The First American Loan Application Defect Index, which measures defects, fraud and misrepresentation in the information submitted in mortgage applications, has fallen drastically.
“Nationally it’s down 2.6% month-over-month in December and 8.4% year-over-year,” Economist Mark Fleming told Mortgage Professional America. “Most of the markets seem to be improving and the main reason is the high risk markets, such as Miami, are improving.
“We do expect the trend to continue.”
Fleming believes stricter underwriting is making a difference.
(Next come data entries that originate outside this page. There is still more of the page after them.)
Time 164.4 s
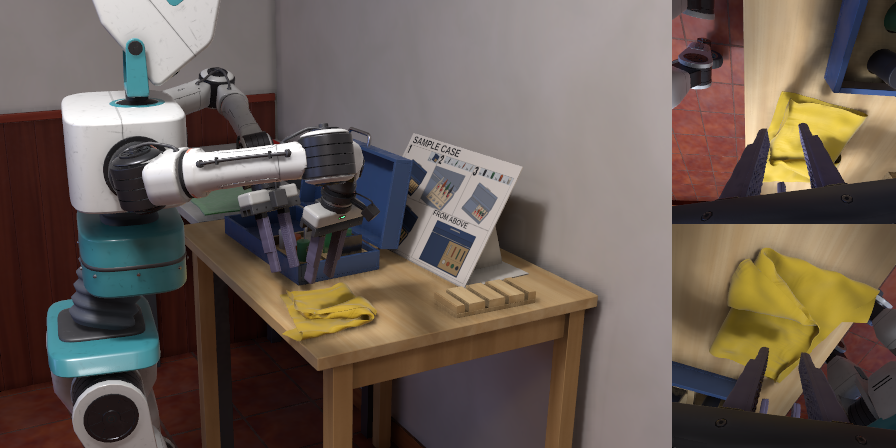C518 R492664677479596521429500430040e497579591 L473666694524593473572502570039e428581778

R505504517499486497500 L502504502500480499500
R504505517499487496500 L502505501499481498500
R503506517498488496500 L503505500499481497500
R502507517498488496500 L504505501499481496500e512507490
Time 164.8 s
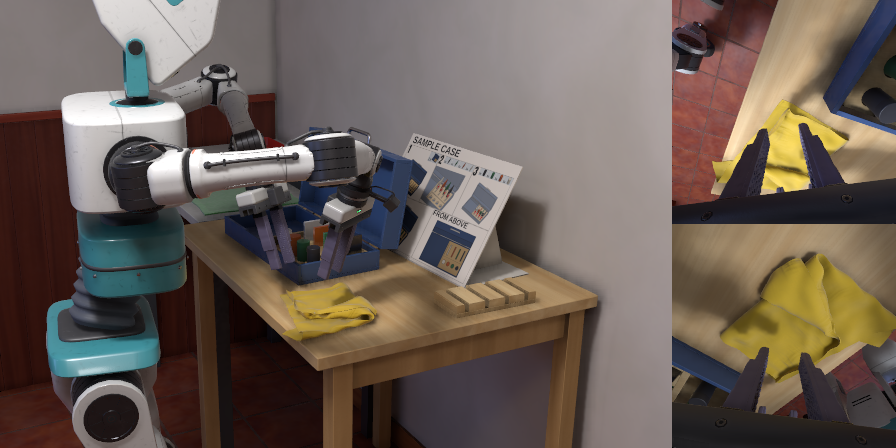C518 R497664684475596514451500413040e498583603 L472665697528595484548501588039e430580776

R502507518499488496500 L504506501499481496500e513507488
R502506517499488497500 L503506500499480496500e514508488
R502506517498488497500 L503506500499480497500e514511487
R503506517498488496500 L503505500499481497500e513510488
“Part of it is the industry’s own doing – it is underwriting more stringently than in the past,” Fleming said. “Putting the proverbial club on the car has decreased risk.”
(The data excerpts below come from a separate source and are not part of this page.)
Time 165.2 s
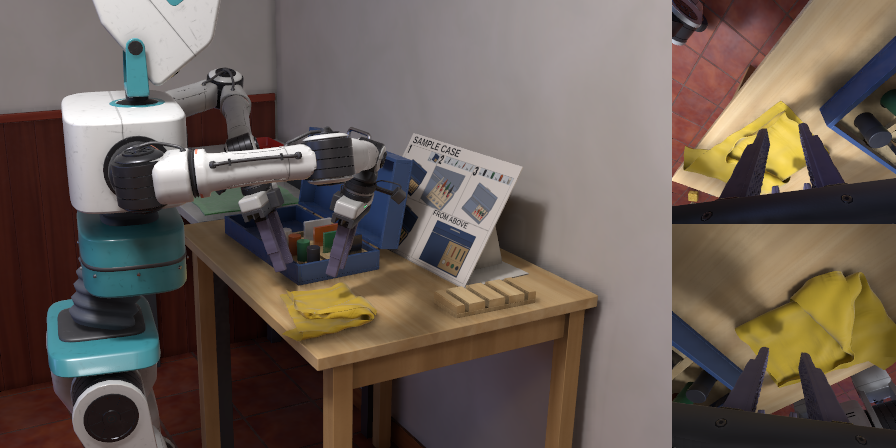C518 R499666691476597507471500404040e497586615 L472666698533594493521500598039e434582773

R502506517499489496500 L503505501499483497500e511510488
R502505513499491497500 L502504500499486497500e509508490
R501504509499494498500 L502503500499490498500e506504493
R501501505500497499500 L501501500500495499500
One are that has improved dramatically is Iowa.
“Iowa defect and misrepresentation risk has declined by almost nine percent in the past year and has one of the lowest levels of risk among all 50 states,” First America said in a release. “Misrepresentation and fraud risk has declined 23 percent from Iowa’s high point in September 2014.”
According to the company, the five states with the highest month-over-month decrease in defective loans are: Alaska (-10.8 percent), Mississippi (-5.6 percent), New Mexico (-5.3 percent), Montana (-4.3 percent) and Indiana (-4.1 percent).
“The return to a more normalized market has helped manage risk; there is less investor activity and cash sales,” Fleming said.
The housing market is improving and fraud is declining – a trend one economist says will continue.